Forum Moderators: phranque

Message Too Old, No Replies

Make my own web crawler

         

ThatBG

11:23 am on Dec 8, 2005 (gmt 0)

10+ Year Member



Hi guys, its my first post here but I must say I've been reading this site for quite a while, its been of great help to me :) Anyway, I want to set up my own web crawler (just a one off, I want to find a file, I know what site but I don't know the exact address of the file) so yes is there anything available to me?

Thanks,
TBG

physics

6:53 pm on Dec 8, 2005 (gmt 0)

WebmasterWorld Senior Member 10+ Year Member



Hi ThatBG, welcome to WebmasterWorld.com!

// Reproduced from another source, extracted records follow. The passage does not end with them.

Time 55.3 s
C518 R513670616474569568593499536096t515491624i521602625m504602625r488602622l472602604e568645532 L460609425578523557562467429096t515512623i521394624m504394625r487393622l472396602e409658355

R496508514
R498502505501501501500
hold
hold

It sounds like a web crawler may be overkill for what you need. Have you tried the site: command on Google and Yahoo and MSN Search? Like
site:example.com filename

If that doesn't work for you, look into wget if you're on a unix type system or if your on windows look on Tucows or something for a free crawler script.

ThatBG

11:46 pm on Dec 8, 2005 (gmt 0)

10+ Year Member



Hi Physics,

I managed to find one, but it doens't seem to be working on the site I want it to...if robots.txt says

User-agent: *
Dissalow: /

does that mean it can't crawl anything?

Thanks,
Jake

ThatBG

11:48 pm on Dec 8, 2005 (gmt 0)

10+ Year Member



Hi Physics,

I managed to find one, but it doens't seem to be working on the site I want it to, because the file isn't actually linked to anything on the site.

Thanks,
TBG

Stefan

11:54 pm on Dec 8, 2005 (gmt 0)

WebmasterWorld Senior Member 10+ Year Member



I managed to find one, but it doens't seem to be working on the site I want it to, because the file isn't actually linked to anything on the site.

Sorry if I've missed something, but how will a crawler find it if there are no links to it?

Could you just email the webmaster and ask them?

(And welcome to WW.)

physics

12:42 am on Dec 9, 2005 (gmt 0)

WebmasterWorld Senior Member 10+ Year Member



Most spiders look for a file called robots.txt for every domain they crawl, it does not have to be linked to from anywhere.
If their robots.txt has those lines then no you're not allowed to crawl the site. I doubt asking the webmaster will help in this case.

ThatBG

10:24 am on Dec 9, 2005 (gmt 0)

10+ Year Member



I was after a web crawler that had a brute force approach, not one where it just goes off links. But it doesn't matter now :)